Alguma energia positiva me dizia para aceitar ao pedido e outra energia negativa dizia para não aceitar.
Ou talvez a energia positiva é que mandava negar, e a negativa mandava aceitar.
Porque está claro que aquilo era errado.
Mas uma vez não faz mal a ninguém.
Vamos amigo, disse.
Enquanto segurava a criança às mãos, perguntei-a o nome só para me certificar, e no mesmo instante uma chuva de reflexões começou a cair sobre mim: o angolano adora fazer esquemas.
O esquema, tal como já disse Epalanga, “é o que nos faz ser verdadeiramente angolanos.”

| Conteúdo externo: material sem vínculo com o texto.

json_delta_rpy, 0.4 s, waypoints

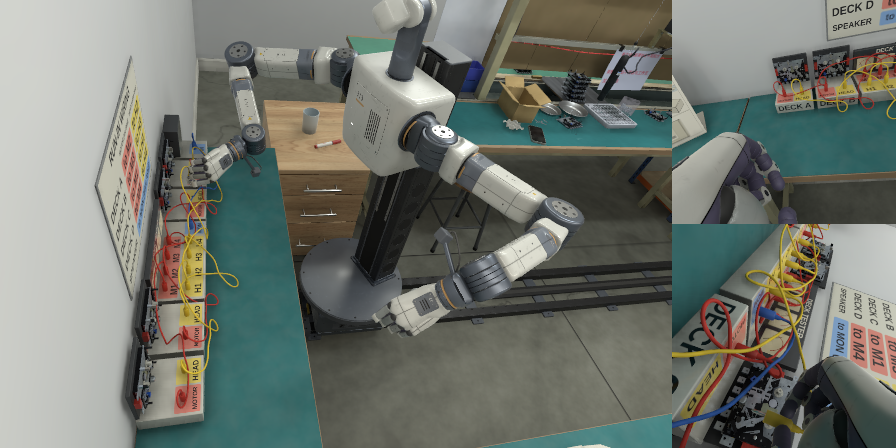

E naquele momento eu só já pensava em como levar a cabo uma mentira até ao fim, e o que dizer se por ventura me viessem fazer perguntas a respeito da criança que carregava comigo.
Já dentro do autocarro, e passado algum tempo, os agentes da viagem dirigem-se aos bancos dos passageiros para cobrar os respectivos bilhetes.
Embora tenhamos mostrado na porta, antes de subir, fazem esta vistoria protocolar apenas para garantir que esteja tudo em conformidade.
Convencido de que estava tudo bem, porque conseguimos entrar, e não se passava nada de anormal, pusemo-nos a rir, depois de o homem cumprir com os cerimoniais agradecimentos.
Não se passar nada seria o procedimento mais normal num país com quase inexistente fiscalização, exceto quando se trata de pôr a correr as zungueiras. Mas este é já assunto de outra conversa.
Entretanto, lembro agora que nem sequer perguntei o nome do pai, nem ele perguntou me o meu, mas conversámos toda a viagem, como dois velhos amigos abordo de uma aventura com as filhas.
Isso é algo que a príncipio deve soar esquisito para uma mulher, visto que elas não conseguem, ou têm certa limitação em conversar com um estranho por longo período.
Mas para alimentar a fogueira do esquema, e mantê-lo sério, ficamos inventando assuntos para não dar bandeira.
Fala-me de Malange, mano.
Assim que o carro começou a andar, como se fosse algo combinado, todos os passageiros fizeram um silêncio de época que deu total liberdade aos motores daquele Marcopolo demonstrarem a sua fúria. E já não se ouviu mais nada.
Existem duas coisas que devo dizer sobre viajar à noite.
Primeiro, é terapêutico e libertador.
E segundo, esta libertação traz consigo algumas superstições que acabam gerando medos desnecessários, ou não.
Por exemplo, não ver o balançar das árvores, enquanto as contemplava foi algo absurdamente assustador e era visível o pavor no meu rosto ao ver aquela estaticidade que elas se mantinham.
E fiquei a pensar, será que de noite as árvores ficam dormindo, ou o que significava aquilo tudo? Uma pergunta que nunca merece resposta nível científico, porque viajar é isso também: um momento para exercitar a prática de reflexão, com perspetivas de entendermos a nossa própria vida.